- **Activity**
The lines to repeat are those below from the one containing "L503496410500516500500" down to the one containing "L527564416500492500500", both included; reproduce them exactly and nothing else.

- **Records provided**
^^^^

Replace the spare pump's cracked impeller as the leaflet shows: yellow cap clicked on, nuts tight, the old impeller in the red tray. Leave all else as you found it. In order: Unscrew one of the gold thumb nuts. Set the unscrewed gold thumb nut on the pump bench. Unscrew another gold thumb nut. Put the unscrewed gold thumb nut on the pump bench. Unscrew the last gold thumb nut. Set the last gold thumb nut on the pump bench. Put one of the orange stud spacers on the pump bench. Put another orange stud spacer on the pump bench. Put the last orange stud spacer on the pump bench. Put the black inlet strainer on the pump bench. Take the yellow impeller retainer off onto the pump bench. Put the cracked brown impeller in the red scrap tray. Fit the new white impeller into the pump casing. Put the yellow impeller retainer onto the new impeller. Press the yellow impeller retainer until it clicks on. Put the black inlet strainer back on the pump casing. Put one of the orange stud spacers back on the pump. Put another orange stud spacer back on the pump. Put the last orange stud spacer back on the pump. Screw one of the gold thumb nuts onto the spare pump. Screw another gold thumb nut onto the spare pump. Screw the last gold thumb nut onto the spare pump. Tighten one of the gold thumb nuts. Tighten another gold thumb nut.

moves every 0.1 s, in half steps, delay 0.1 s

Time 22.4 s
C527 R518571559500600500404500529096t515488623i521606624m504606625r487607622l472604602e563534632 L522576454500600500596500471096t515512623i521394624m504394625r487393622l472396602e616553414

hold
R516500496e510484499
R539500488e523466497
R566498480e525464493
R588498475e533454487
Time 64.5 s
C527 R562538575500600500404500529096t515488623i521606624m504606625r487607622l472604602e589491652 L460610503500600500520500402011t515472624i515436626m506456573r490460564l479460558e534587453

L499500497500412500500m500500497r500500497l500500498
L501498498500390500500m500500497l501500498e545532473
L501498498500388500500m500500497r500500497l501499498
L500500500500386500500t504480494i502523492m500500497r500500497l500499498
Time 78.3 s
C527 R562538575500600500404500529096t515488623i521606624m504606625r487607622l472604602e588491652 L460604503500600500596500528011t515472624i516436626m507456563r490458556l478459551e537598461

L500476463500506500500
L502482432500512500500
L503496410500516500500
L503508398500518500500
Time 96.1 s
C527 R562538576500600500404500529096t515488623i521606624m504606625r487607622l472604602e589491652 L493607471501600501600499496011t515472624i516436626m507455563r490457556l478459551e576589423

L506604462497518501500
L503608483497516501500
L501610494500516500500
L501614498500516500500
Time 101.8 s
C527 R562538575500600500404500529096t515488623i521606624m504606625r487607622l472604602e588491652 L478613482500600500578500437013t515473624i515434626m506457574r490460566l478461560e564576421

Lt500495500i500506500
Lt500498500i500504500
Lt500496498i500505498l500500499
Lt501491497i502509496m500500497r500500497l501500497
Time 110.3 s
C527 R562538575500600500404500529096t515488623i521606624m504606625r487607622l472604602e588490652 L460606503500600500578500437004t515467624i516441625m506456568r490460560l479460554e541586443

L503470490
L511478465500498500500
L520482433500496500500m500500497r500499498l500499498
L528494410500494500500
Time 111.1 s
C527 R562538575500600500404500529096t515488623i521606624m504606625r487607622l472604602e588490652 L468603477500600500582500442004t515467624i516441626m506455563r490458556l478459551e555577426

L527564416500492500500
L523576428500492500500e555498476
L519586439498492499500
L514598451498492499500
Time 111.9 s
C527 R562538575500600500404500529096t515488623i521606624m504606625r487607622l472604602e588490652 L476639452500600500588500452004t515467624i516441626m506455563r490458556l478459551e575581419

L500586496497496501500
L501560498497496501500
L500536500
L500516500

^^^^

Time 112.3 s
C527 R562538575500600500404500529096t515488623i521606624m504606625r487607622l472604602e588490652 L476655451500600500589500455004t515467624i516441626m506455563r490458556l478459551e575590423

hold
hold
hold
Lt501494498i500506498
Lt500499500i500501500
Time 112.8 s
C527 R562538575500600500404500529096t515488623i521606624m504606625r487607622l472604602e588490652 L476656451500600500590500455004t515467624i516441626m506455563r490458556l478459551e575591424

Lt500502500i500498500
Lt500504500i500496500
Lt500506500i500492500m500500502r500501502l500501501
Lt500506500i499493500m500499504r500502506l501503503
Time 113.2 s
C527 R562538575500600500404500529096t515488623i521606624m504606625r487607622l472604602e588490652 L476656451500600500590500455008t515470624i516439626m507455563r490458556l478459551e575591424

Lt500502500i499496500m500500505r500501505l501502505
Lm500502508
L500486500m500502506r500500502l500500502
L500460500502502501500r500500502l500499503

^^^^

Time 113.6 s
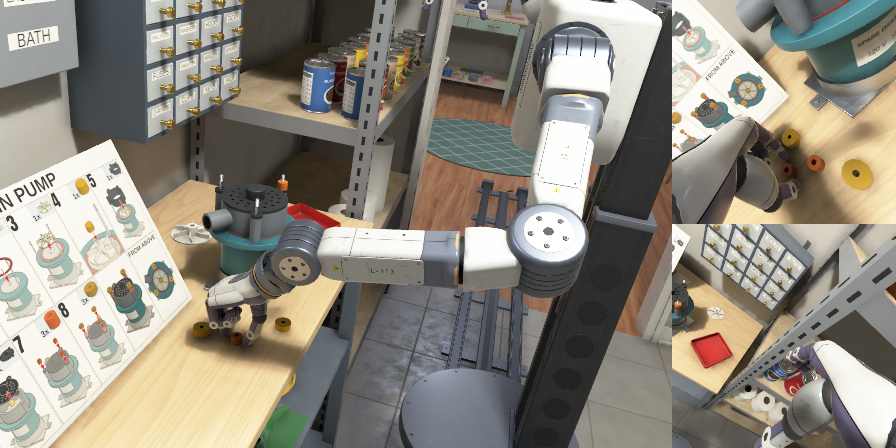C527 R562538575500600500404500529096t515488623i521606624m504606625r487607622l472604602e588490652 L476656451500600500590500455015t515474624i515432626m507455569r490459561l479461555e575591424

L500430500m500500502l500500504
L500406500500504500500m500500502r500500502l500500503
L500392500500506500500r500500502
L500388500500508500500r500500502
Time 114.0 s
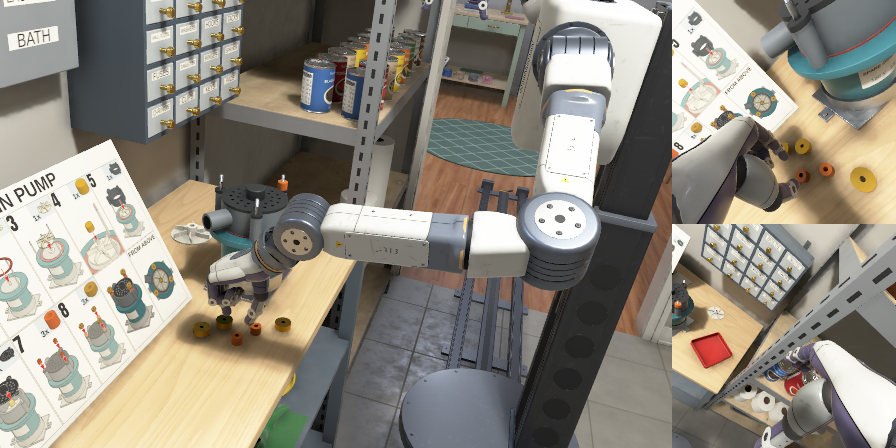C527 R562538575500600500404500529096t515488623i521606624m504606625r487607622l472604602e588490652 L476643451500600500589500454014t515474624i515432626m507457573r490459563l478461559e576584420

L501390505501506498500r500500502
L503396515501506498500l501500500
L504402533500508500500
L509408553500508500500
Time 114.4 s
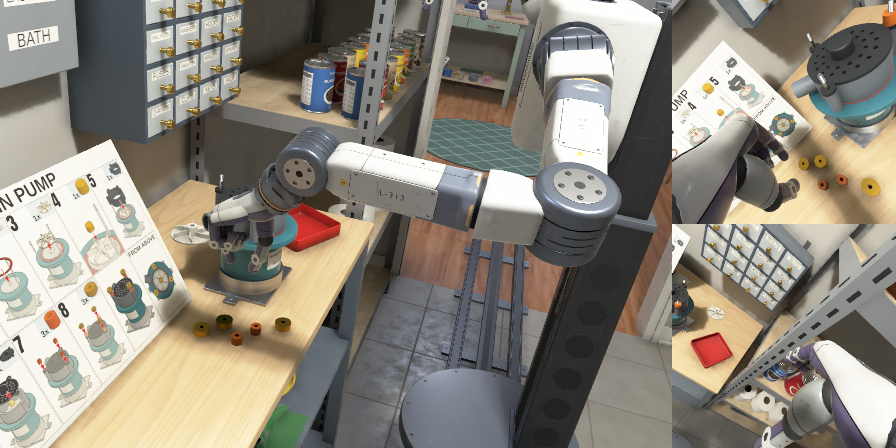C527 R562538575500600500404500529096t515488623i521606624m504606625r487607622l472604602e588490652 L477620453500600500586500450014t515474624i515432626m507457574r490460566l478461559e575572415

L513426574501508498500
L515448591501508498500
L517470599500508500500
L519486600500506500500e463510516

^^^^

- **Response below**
L503496410500516500500
L503508398500518500500
Time 96.1 s
C527 R562538576500600500404500529096t515488623i521606624m504606625r487607622l472604602e589491652 L493607471501600501600499496011t515472624i516436626m507455563r490457556l478459551e576589423

L506604462497518501500
L503608483497516501500
L501610494500516500500
L501614498500516500500
Time 101.8 s
C527 R562538575500600500404500529096t515488623i521606624m504606625r487607622l472604602e588491652 L478613482500600500578500437013t515473624i515434626m506457574r490460566l478461560e564576421

Lt500495500i500506500
Lt500498500i500504500
Lt500496498i500505498l500500499
Lt501491497i502509496m500500497r500500497l501500497
Time 110.3 s
C527 R562538575500600500404500529096t515488623i521606624m504606625r487607622l472604602e588490652 L460606503500600500578500437004t515467624i516441625m506456568r490460560l479460554e541586443

L503470490
L511478465500498500500
L520482433500496500500m500500497r500499498l500499498
L528494410500494500500
Time 111.1 s
C527 R562538575500600500404500529096t515488623i521606624m504606625r487607622l472604602e588490652 L468603477500600500582500442004t515467624i516441626m506455563r490458556l478459551e555577426

L527564416500492500500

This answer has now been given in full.